Он с минуту рассматривал меня, гнев из его глаз пропал, но губы были по-прежнему сурово сжаты.
— Извините, доктор Фримен, — ровно произнес он, — по-моему, мы уже встречались и раньше. Я не узнал вас. Случается, манеры, как и память, подводят меня.
И отступив от машины, Карл Шредер приподнял шляпу жестом прощания. Я не могла придумать, что бы такое сказать еще, и просто пустила мотор.
Отъезжая, я видела его в заднее зеркальце: он так и стоял на дороге, провожая меня глазами. Я не была уверена, что раскусила его, но его необузданная вспышка гнева из-за моего очевидного шпионства явно доказывала: он очень даже понимает — на нем по-прежнему лежит подозрение. Столь же очевидно у меня вырабатывается злополучная стойкая привычка выставлять себя круглой идиоткой при встрече со Шредером.
Когда я подходила к отелю, оттуда вышел молодой парень.
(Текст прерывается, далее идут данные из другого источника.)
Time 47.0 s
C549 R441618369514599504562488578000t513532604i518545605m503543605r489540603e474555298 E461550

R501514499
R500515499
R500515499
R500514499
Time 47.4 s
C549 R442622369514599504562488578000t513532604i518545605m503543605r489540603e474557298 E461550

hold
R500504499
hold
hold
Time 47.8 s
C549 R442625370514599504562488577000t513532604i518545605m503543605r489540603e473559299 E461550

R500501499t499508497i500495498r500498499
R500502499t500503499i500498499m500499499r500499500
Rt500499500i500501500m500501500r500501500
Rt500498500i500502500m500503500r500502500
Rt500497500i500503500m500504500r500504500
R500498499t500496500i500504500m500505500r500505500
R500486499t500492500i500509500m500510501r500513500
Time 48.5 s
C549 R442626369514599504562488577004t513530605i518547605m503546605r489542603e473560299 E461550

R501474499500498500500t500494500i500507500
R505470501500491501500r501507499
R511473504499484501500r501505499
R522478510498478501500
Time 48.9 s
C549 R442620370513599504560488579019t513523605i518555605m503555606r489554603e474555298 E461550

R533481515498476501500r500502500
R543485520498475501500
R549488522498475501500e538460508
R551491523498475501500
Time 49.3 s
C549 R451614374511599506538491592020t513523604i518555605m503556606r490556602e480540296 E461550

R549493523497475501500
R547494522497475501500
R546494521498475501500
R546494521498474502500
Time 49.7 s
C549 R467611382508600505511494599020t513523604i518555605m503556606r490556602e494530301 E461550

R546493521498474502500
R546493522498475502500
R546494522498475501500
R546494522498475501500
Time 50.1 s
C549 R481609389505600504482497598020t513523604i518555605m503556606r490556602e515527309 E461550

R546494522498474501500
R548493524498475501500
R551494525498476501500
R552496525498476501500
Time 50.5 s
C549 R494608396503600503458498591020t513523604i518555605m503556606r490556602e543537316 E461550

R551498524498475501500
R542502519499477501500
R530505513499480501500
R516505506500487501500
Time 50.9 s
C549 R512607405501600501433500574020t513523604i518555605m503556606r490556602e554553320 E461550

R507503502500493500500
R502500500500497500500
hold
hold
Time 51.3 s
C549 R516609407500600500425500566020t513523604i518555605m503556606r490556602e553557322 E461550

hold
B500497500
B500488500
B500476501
Я так и не поняла, что в нем такого, но люди всегда оборачивались взглянуть на него еще раз. Лет едва за тридцать, симпатичный, хотя, в общем, ничего выдающегося: темноволосый, среднего роста, плотного сложения, но мускулистый, не толстый. Конечно, одет красиво, но внимание привлекало что-то иное. Нечто в его походке, по-моему. Шел он — точно был хозяин мира, хотя и без намека на самодовольство; вид человека, который вполне уверен в себе, никогда об этом даже не задумываясь.
Я тоже безотчетно обернулась и проследила взглядом, как он спускается по крыльцу и — зацепилась за шип вьющейся вокруг опоры розы.
То ли он уловил краем глаза мое движение, то ли я вскрикнула от досады — не знаю, но он тоже обернулся, увидел, как я кручусь, стараясь отцепить рукав, и мигом вернулся мне на помощь.
— Стой смирно, отцеплю сейчас! Спокойно! Не то поцарапаешься, — весело воскликнул он, ловко высвобождая меня. — Ну вот. Эти вьющиеся розы так и норовят зацепить человека, но зато отбивают охоту у местных ребят подпирать столбы, портя пейзаж.